やがてソロムは考え込んだ後、少年の頭を撫でた。
「解った、俺は俺で引き続き化け物退治の傍ら、手分けして元凶を探る。けど、お前もこれからこの事件を解決してくれ」
ソロムは、上着のポケットから小袋をとりだし少年の手に握らせる。
「これは、太古の魔力の籠った指輪とカードだ」
少年が小袋を開けると、二枚の銀のカードと宝石のついた指輪と、その指輪の先端に付いた宝石と同じ大きさの色とりどりの宝石が入っていた。

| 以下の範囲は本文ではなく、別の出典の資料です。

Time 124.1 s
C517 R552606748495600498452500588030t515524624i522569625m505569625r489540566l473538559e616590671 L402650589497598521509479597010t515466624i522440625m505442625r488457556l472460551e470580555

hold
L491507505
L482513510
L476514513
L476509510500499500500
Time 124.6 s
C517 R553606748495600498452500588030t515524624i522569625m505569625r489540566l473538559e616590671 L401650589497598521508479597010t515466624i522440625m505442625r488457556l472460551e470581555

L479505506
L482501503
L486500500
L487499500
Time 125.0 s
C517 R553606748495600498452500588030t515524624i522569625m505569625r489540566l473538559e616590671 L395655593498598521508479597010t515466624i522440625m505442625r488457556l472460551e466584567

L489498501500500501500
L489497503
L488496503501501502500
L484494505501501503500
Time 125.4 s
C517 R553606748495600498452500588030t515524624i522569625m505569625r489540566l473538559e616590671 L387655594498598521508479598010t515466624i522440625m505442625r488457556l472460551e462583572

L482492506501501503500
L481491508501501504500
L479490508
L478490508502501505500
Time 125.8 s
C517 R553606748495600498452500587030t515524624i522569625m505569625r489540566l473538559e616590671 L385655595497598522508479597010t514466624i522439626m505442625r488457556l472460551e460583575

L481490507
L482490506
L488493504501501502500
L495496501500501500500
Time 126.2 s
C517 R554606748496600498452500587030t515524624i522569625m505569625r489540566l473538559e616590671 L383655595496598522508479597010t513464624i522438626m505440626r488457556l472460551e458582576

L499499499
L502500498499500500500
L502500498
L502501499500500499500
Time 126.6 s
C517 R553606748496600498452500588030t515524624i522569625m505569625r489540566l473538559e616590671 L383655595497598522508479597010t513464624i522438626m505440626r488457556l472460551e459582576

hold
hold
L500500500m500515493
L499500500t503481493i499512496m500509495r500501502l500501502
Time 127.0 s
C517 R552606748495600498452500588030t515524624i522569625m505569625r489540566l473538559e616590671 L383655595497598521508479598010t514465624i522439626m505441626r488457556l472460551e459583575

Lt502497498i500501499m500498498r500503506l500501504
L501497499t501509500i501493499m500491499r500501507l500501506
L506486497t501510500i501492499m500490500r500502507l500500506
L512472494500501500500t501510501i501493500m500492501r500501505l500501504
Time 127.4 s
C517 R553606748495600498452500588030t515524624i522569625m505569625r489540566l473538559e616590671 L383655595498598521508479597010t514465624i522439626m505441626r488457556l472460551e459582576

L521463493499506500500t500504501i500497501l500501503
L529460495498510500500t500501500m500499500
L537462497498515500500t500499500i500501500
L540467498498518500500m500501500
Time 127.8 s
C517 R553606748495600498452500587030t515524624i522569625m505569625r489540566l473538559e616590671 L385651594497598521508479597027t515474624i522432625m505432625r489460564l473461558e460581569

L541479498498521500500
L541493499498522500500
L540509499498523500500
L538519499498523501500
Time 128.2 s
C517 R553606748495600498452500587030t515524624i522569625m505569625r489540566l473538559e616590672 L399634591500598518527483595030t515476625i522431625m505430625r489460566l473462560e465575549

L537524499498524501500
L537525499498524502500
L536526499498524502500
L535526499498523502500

「そのカードは印章封印札。弱った状態の西洋の悪魔を封じて、使役するのに使うんだ………それと、その指輪は魔力の込められたものでな。宝石を取り換えて、念じて使うんだ。基本何があっても赤・水・緑・金・黄色・青だけ使え。赤黒いその石は、俺との通信だけに使えよ………人間が使うには、強大すぎる」
ソロムは、それだけ言い終えると、ベッドから下りた。
「通信の通知は、その石が震えて黒煙を上げた時だ………この戦いで生き残ることを、祈ってるぜ」
背を向けた瞬間、ふと、思い出したかの様に少年の方へ振り向いた。
「あ、そうそう…………お前、何て名前だ」
少年は、静かに答えた。
「…………快。朝空 快」
ソロムは、牙を見せて笑う。
「へぇ、東洋人の中でもいい名前してんな」
快が瞬きをするうちに、ソロムは音も無く姿を消していた。
それは、これまで見ていたものはあたかも一瞬ばかりの夢かと思わせる。
あまりにも現実離れした、虚構と認識してしまう方が腑に落ちる存在と体験。
しかし、色を取り戻した片目の感触と、健やかに脈動する心臓の鼓動が虚構と認めることを許さなかった。
手に握られているのは、先ほどのソロムの置き土産。
「………悪魔の契約って、こういうのを言うのかも」
快が外を見ると、摩天楼の隙間から太陽が昇り始めていた。
次なる夜は、死を待つための夜ではないのだ――。